Euro jumps on rate hike fever
The US dollar was in full retreat overnight as the ECB did not do enough to dampen hiking expectations at its overnight policy meeting. That led to a powerful rally by EUR/USD which spilt over into the other G-7s and the wider currency space despite US yields rising across the curve once again. The dollar index fell by 0.53% to 93.36 before edging higher to 93.39 in moribund Asian trading.

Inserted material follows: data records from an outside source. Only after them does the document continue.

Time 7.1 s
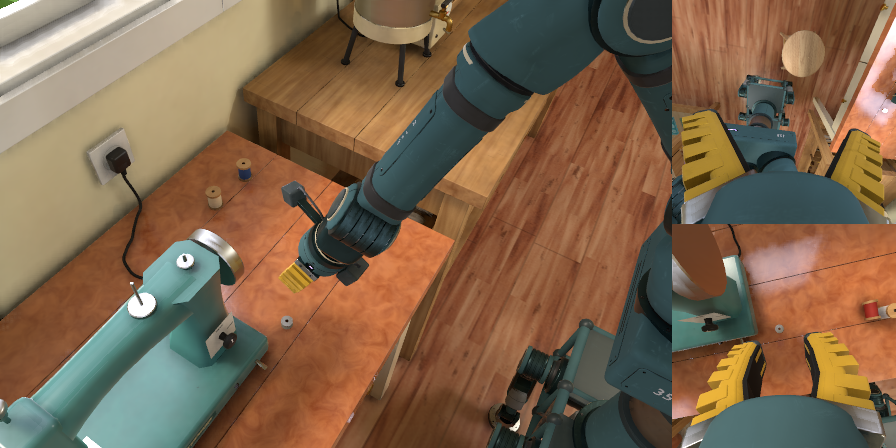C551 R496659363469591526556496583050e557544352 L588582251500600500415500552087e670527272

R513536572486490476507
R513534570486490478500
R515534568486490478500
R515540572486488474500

The dollar index has smashed through support at 93.50 which becomes resistance and could well target 93.00 if sentiment remains the same when Europe arrives this afternoon.

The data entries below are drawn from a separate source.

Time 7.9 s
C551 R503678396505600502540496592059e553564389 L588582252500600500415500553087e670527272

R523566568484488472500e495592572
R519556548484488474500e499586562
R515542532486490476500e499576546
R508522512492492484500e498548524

EUR/USD has risen by 0.75% to 1.1680, breaking resistance at 1.1670 leaving its next upside target at 1.1750. GBP/USD has risen 0.35% to 1.3795 but must break strong resistance ahead of 1.3835 to decisively swing the picture back to bullish with a BOE hike next week seemingly fully priced in. USD/JPY has eased 0.20% to 113.60 with support at 113.25. USD/JPY is likely near its lows at these levels as US yields continue to move higher, widening the US/Japan rate differential. An election in Japan this weekend will also temper yen gains today.

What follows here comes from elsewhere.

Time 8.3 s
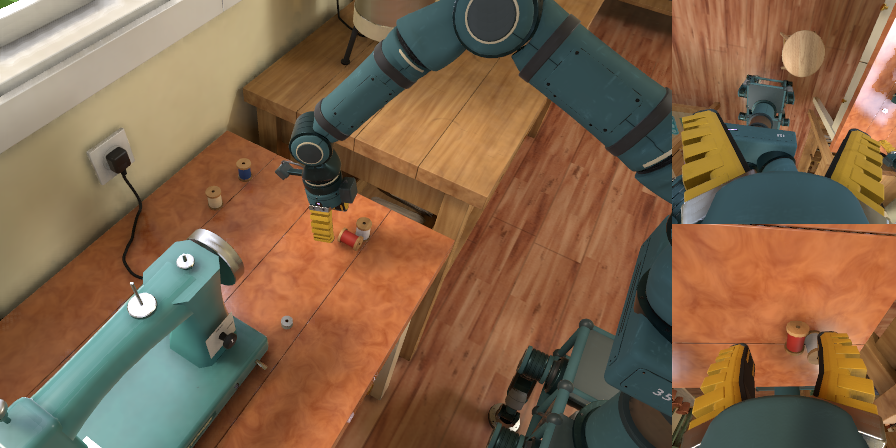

The US dollar fall overnight boosted the commodity currency space although USD/CAD and NZD/USD are still locked in range-trading mode. The spike in Australian 3-year rates is an additional supportive factor along with greenback weakness. AUD/USD has risen 0.35% to resistance at 0.7550, and a close above that tonight signals further gains above 0.7600. All eyes will be on the RBA on Monday morning and could lead to some large intra-day volatility.
Asian currencies booked only patchy gains versus the US dollar overnight, suggesting that China growth and US yields remain a concern across the region. The Indian rupee and Malaysian ringgit rose while the Korean won and Chinese yuan held steady.The PBOC once again set another neutral USD/CNY fixing, limited Asian FX gain versus the US dollar. The central bank has a clear preference for now to maintain currency strength while adding liquidity directly to the domestic system instead, likely with one eye on its imported energy bill.